In summary, the clinical development program for repotrectinib has been extensive and multifaceted, reflecting its potential as a next-generation TKI capable of addressing multiple oncogenic targets simultaneously. The drug has been studied in a series of well-designed Phase I, Phase II, and Phase III trials that have explored its safety, pharmacokinetics, and efficacy across various populations and cancer types.

In the Phase I setting, researchers have underlined repotrectinib’s favorable safety profile, demonstrated its potential for manageable drug–drug interactions, and established its PK parameters in both healthy volunteers and patients with advanced solid tumors. These early studies laid a robust foundation through diverse investigations, including combination studies with other TKIs such as osimertinib and evaluations in patients with hepatic impairment or pediatric/young adult populations.

The Phase II trials have extended these findings by focusing on specific patient subgroups such as ROS1-positive NSCLC with active brain metastases (REPOSE study), participants with hormone receptor-positive metastatic invasive lobular carcinoma in the REPLOT trial, and frail/elderly patients with ROS1-rearranged advanced NSCLC. In addition, combination studies in KRAS-mutant advanced solid tumors have further demonstrated repotrectinib’s versatility as an agent that may be paired with other anticancer therapies to overcome resistance mechanisms.

Finally, the Phase III trials, exemplified by the TRIDENT-3 study comparing repotrectinib with crizotinib in TKI-naïve ROS1-positive NSCLC patients, are pivotal in confirming the drug’s efficacy improvements over current standard-of-care treatments. The outcomes of these trials are expected to be practice changing, influencing treatment guidelines and establishing repotrectinib as a new first-line option in select oncologic contexts.

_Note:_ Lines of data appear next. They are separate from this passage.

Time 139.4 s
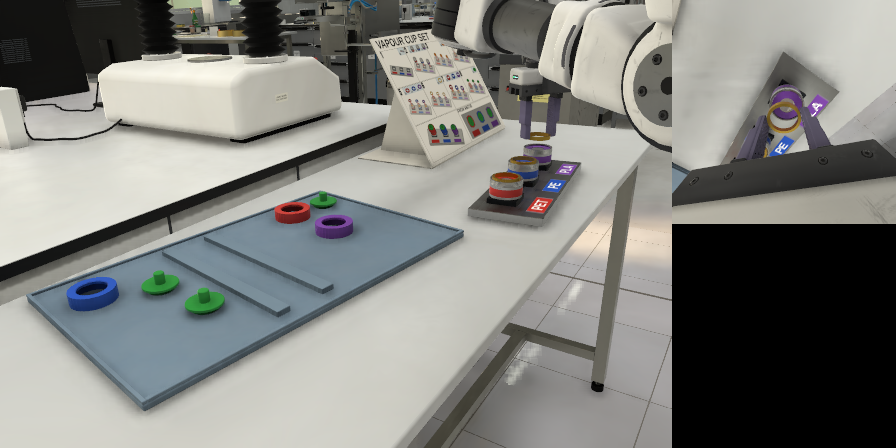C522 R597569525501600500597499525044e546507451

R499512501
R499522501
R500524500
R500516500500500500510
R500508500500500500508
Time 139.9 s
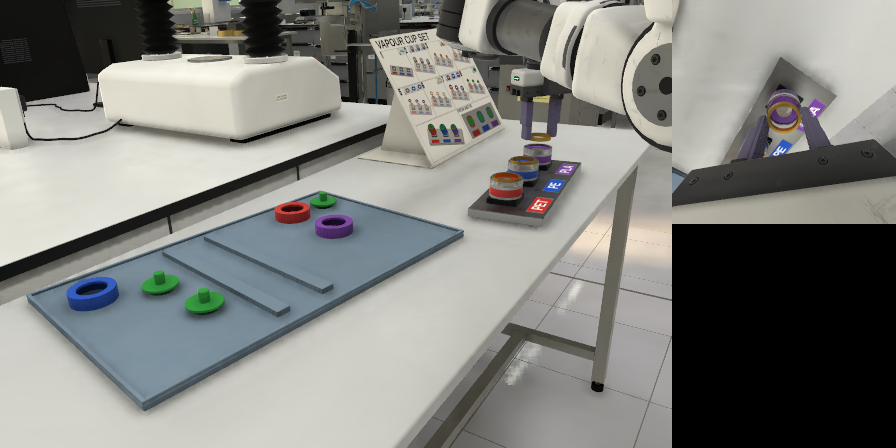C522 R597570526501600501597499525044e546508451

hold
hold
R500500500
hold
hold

Safety analyses across the conducted trials consistently indicate that repotrectinib is generally well tolerated. The drug’s adverse events are manageable and its PK profile, as determined in multiple interaction studies, is predictable. Moreover, its activity in difficult-to-treat populations such as patients with brain metastases, elderly patients, and pediatric populations further underscores its potential utility in precision oncology.

Looking toward the future, ongoing studies—such as updated data from TRIDENT-1, upcoming results from the Phase III TRIDENT-3 trial, and combination studies in other molecular subtypes—promise to further delineate repotrectinib’s place in the treatment landscape. Future research, particularly in the realms of biomarker identification, long-term outcome analysis, and combination regimens, will be crucial in harnessing the full therapeutic potential of repotrectinib.

In conclusion, the comprehensive array of clinical trials conducted for repotrectinib—from initial Phase I studies evaluating PK, safety, and drug-drug interactions through to Phase II and Phase III trials that probe efficacy in distinct molecularly defined populations—demonstrates a robust and thoughtfully designed development program. The promising efficacy outcomes coupled with a favorable safety profile suggest that repotrectinib may soon play a critical role in treating advanced solid tumors harboring ROS1 fusions, NTRK fusions, and potentially other oncogenic drivers. As additional data become available from ongoing trials, repotrectinib is poised to potentially shift current treatment guidelines and provide a new beacon of hope for patients with traditionally hard-to-treat cancers.